Drug-resistant epilepsy (DRE) remains a formidable clinical challenge, affecting nearly 30-40% of patients despite optimized pharmacotherapy. In patients for whom resective surgery is contraindicated or poses unacceptable risks, neuromodulatory therapies-most notably deep brain stimulation (DBS)-have emerged as viable and reversible treatment options. This narrative review critically examines the current applications of DBS for DRE, with a focus on major targets including the anterior thalamic nucleus, centromedian nucleus, hippocampus, and emerging targets such as the pulvinar. We provide an in-depth discussion of the therapeutic mechanisms underlying DBS-from local cellular inhibition and desynchronization to widespread network modulation and neuroplasticity induction-and review the latest advances in sensing technologies, patient-specific connectivity mapping, and closed loop stimulation paradigms.
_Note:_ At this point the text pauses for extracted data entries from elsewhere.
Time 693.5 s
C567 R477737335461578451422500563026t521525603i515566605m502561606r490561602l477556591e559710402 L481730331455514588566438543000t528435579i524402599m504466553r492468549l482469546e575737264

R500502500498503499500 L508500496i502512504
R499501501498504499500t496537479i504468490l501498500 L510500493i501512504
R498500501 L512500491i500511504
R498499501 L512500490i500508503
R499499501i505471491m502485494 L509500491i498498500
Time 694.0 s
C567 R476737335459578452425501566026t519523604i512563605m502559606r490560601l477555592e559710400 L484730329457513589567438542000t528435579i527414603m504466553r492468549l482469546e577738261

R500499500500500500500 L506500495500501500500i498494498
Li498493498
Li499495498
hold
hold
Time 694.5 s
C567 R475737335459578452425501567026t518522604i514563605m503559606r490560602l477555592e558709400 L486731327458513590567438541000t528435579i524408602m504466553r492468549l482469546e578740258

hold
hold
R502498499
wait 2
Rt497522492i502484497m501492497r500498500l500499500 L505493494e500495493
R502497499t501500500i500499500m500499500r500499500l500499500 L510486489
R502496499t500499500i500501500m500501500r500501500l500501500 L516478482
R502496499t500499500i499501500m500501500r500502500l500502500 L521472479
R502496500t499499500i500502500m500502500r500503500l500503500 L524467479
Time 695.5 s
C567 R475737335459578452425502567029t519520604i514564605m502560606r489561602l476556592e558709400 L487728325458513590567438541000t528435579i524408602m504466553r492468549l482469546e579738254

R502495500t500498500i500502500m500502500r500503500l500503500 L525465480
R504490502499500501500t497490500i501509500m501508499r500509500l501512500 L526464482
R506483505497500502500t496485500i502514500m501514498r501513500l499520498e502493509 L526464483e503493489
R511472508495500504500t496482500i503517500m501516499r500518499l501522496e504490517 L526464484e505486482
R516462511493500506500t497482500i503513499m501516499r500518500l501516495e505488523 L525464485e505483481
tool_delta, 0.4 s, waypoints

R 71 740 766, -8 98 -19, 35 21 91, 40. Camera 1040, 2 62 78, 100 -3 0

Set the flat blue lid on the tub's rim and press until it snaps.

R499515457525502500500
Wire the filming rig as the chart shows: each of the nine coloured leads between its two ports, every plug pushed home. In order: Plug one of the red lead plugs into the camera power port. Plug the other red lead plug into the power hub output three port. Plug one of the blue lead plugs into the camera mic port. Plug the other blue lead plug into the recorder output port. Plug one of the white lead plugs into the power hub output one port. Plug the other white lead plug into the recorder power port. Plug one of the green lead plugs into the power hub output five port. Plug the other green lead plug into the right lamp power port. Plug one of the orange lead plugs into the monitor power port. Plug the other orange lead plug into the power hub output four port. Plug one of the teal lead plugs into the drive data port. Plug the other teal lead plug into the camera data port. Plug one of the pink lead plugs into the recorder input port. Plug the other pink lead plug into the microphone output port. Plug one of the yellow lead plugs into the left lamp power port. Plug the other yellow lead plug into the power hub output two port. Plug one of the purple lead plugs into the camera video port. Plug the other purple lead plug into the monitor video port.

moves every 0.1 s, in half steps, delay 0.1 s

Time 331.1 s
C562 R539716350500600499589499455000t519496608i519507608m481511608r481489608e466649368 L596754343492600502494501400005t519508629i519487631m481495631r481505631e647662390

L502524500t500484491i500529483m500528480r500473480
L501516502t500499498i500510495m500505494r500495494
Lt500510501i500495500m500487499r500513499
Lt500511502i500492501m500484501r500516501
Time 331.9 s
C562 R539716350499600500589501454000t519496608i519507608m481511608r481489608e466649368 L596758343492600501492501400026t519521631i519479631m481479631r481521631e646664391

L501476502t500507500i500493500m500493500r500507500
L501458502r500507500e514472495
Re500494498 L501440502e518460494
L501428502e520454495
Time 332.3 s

In addition to integrating data from randomized controlled trials, long-term observational studies, and advanced imaging investigations, we discuss limitations, persistent challenges, and future research directions that will guide clinical decision-making and optimize therapeutic outcomes.

深部脑刺激治疗耐药癫痫:现在和未来的观点。
耐药癫痫(DRE)仍然是一个巨大的临床挑战,尽管优化了药物治疗,但仍有近30-40%的患者受到影响。对于切除手术禁忌或存在不可接受风险的患者,神经调节疗法——最显著的是深部脑刺激(DBS)——已经成为可行且可逆的治疗选择。本文回顾了DBS在DRE中的应用,重点关注主要靶点,包括丘脑前核、中央核、海马体和新兴靶点,如枕侧。我们深入讨论了dbs的治疗机制,从局部细胞抑制和去同步到广泛的网络调节和神经可塑性诱导,并回顾了传感技术、患者特异性连接映射和闭环刺激范式的最新进展。除了整合随机对照试验、长期观察研究和先进影像学调查的数据外,我们还讨论了指导临床决策和优化治疗结果的局限性、持续挑战和未来的研究方向。
本文章由计算机程序翻译,如有差异,请以英文原文为准。